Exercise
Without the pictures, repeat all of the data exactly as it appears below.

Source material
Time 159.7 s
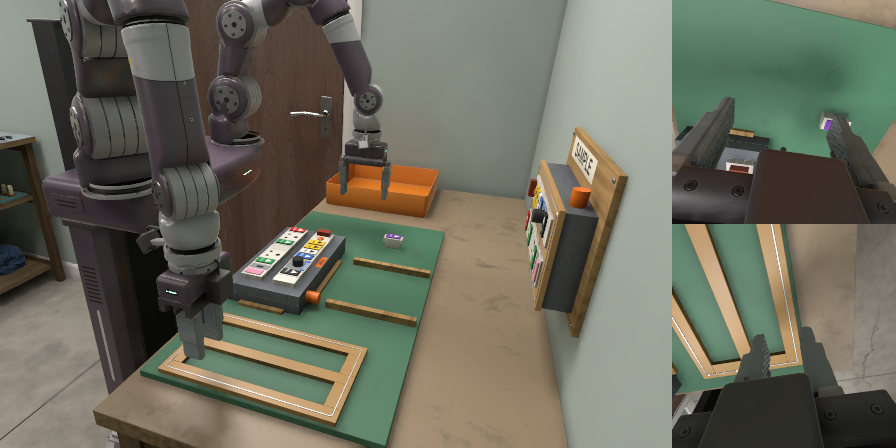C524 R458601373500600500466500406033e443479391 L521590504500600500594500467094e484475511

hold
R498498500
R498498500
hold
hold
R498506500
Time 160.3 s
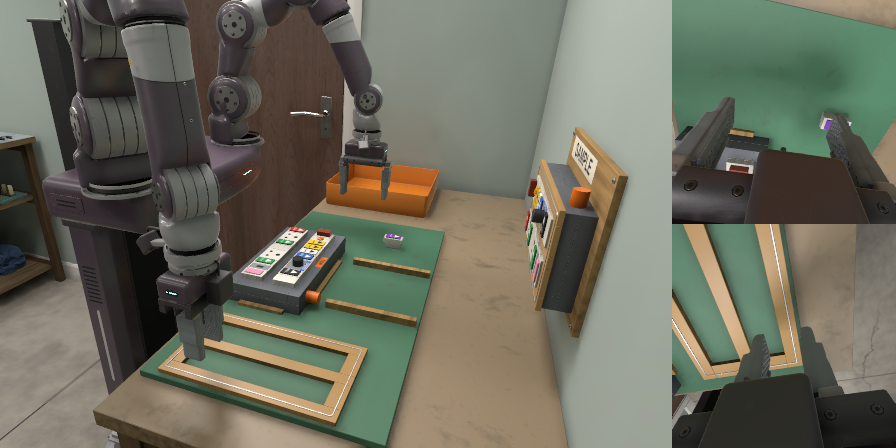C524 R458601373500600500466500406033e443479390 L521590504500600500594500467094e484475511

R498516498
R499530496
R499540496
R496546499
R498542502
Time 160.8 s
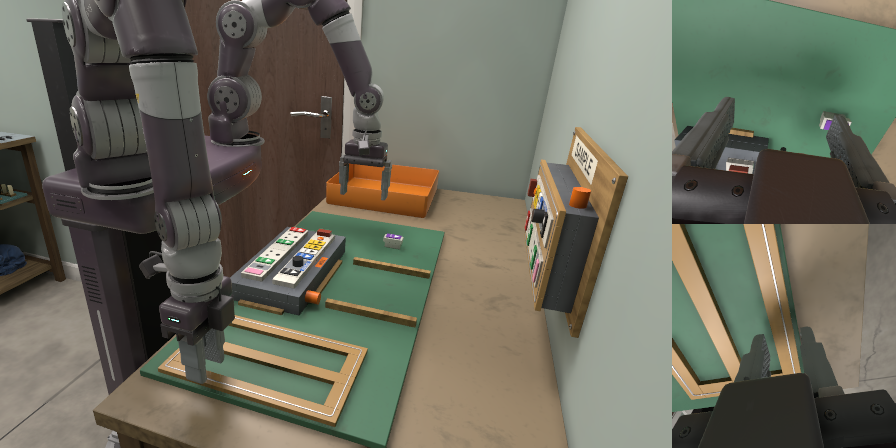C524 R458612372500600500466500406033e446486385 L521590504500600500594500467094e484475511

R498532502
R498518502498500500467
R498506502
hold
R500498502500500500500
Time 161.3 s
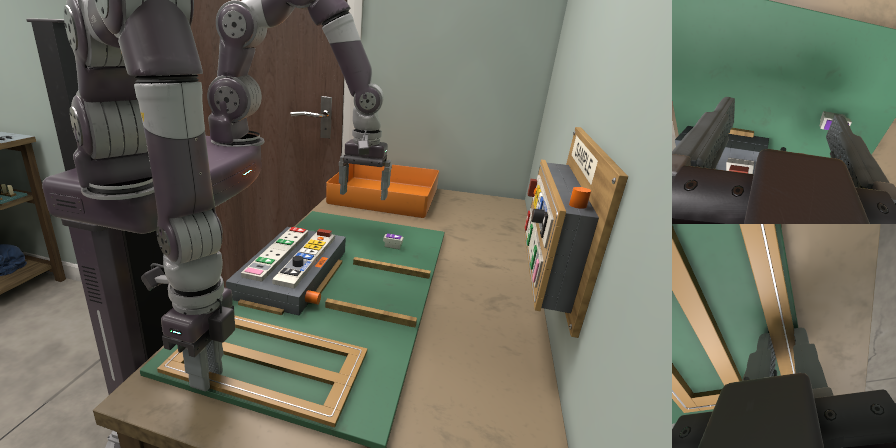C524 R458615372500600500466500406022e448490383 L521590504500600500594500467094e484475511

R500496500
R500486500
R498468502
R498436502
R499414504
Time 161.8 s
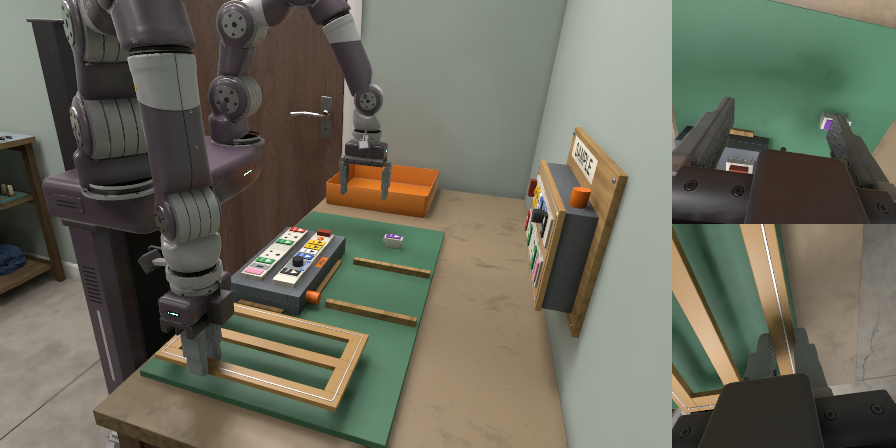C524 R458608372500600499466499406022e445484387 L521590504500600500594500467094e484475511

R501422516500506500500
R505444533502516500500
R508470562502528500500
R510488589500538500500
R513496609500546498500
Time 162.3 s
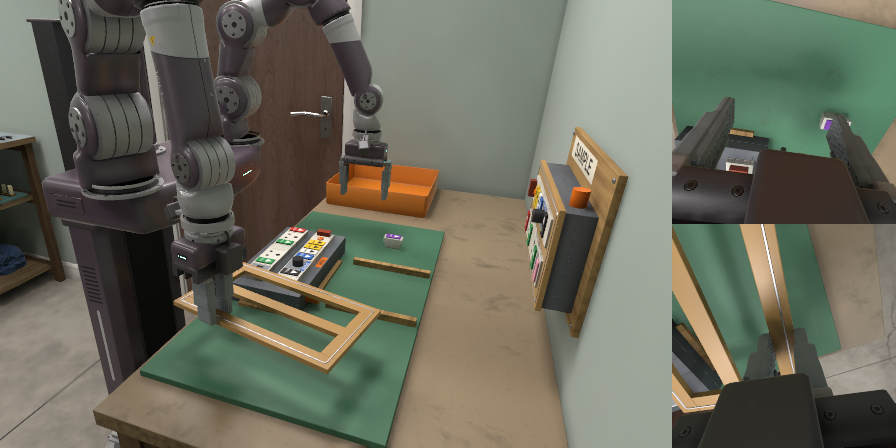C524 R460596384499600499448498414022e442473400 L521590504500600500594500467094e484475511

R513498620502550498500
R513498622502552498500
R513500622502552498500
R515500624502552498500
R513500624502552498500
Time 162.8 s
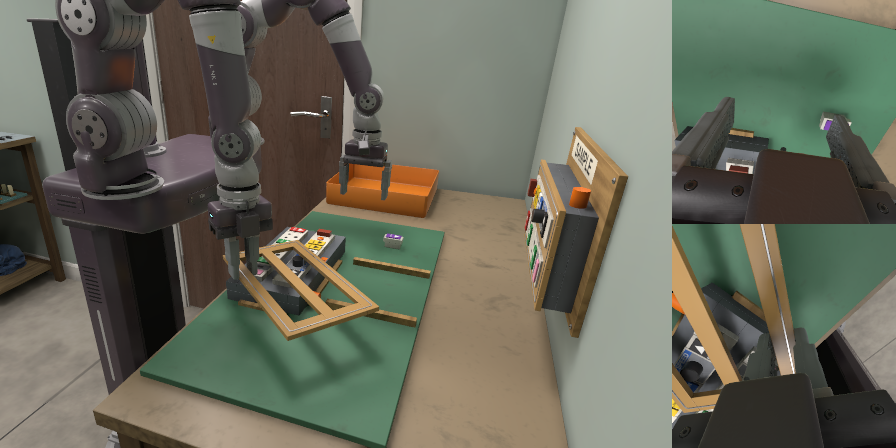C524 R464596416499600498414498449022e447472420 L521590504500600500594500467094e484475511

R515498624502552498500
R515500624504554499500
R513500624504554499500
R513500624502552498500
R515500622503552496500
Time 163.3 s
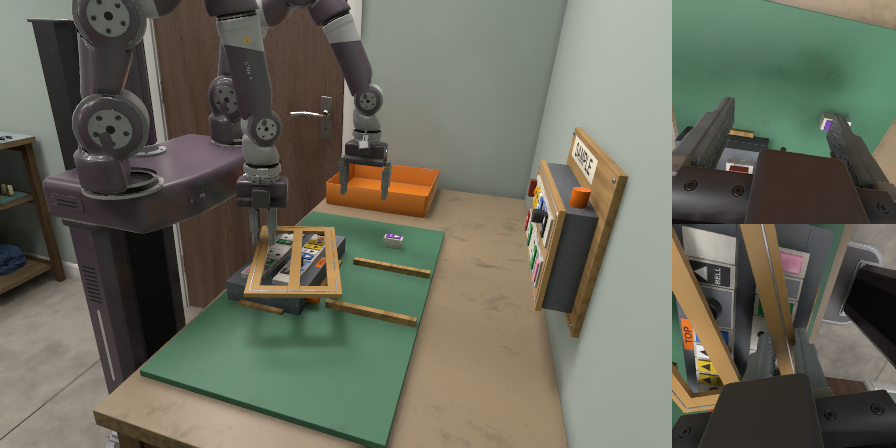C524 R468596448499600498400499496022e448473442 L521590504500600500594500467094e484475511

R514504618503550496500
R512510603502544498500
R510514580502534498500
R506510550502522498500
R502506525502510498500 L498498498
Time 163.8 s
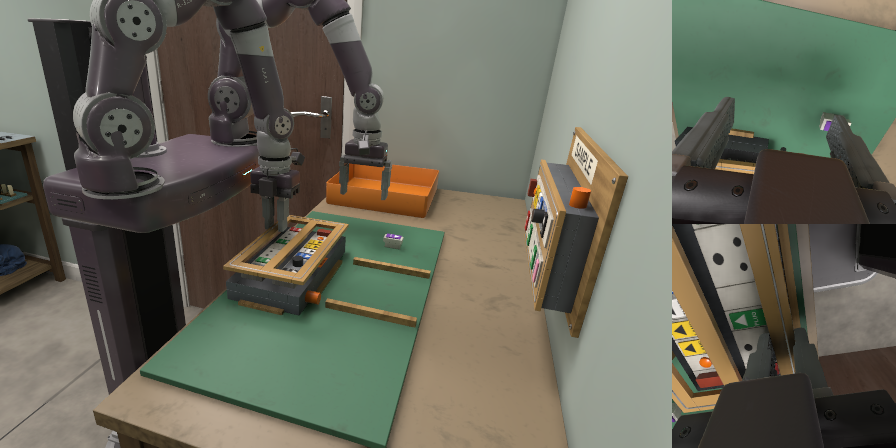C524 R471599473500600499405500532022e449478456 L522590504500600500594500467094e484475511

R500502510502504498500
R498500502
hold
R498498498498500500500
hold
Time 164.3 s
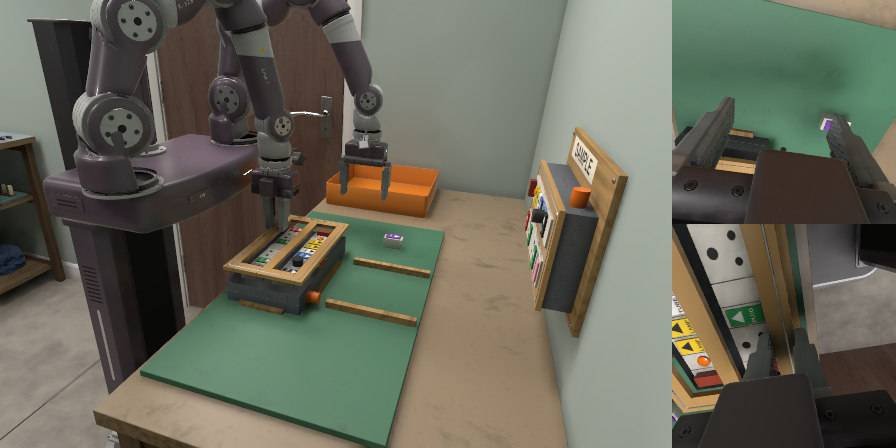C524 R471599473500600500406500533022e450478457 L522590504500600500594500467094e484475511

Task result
Time 159.7 s
C524 R458601373500600500466500406033e443479391 L521590504500600500594500467094e484475511

hold
R498498500
R498498500
hold
hold
R498506500
Time 160.3 s
C524 R458601373500600500466500406033e443479390 L521590504500600500594500467094e484475511

R498516498
R499530496
R499540496
R496546499
R498542502
Time 160.8 s
C524 R458612372500600500466500406033e446486385 L521590504500600500594500467094e484475511

R498532502
R498518502498500500467
R498506502
hold
R500498502500500500500
Time 161.3 s
C524 R458615372500600500466500406022e448490383 L521590504500600500594500467094e484475511

R500496500
R500486500
R498468502
R498436502
R499414504
Time 161.8 s
C524 R458608372500600499466499406022e445484387 L521590504500600500594500467094e484475511

R501422516500506500500
R505444533502516500500
R508470562502528500500
R510488589500538500500
R513496609500546498500
Time 162.3 s
C524 R460596384499600499448498414022e442473400 L521590504500600500594500467094e484475511

R513498620502550498500
R513498622502552498500
R513500622502552498500
R515500624502552498500
R513500624502552498500
Time 162.8 s
C524 R464596416499600498414498449022e447472420 L521590504500600500594500467094e484475511

R515498624502552498500
R515500624504554499500
R513500624504554499500
R513500624502552498500
R515500622503552496500
Time 163.3 s
C524 R468596448499600498400499496022e448473442 L521590504500600500594500467094e484475511

R514504618503550496500
R512510603502544498500
R510514580502534498500
R506510550502522498500
R502506525502510498500 L498498498
Time 163.8 s
C524 R471599473500600499405500532022e449478456 L522590504500600500594500467094e484475511

R500502510502504498500
R498500502
hold
R498498498498500500500
hold
Time 164.3 s
C524 R471599473500600500406500533022e450478457 L522590504500600500594500467094e484475511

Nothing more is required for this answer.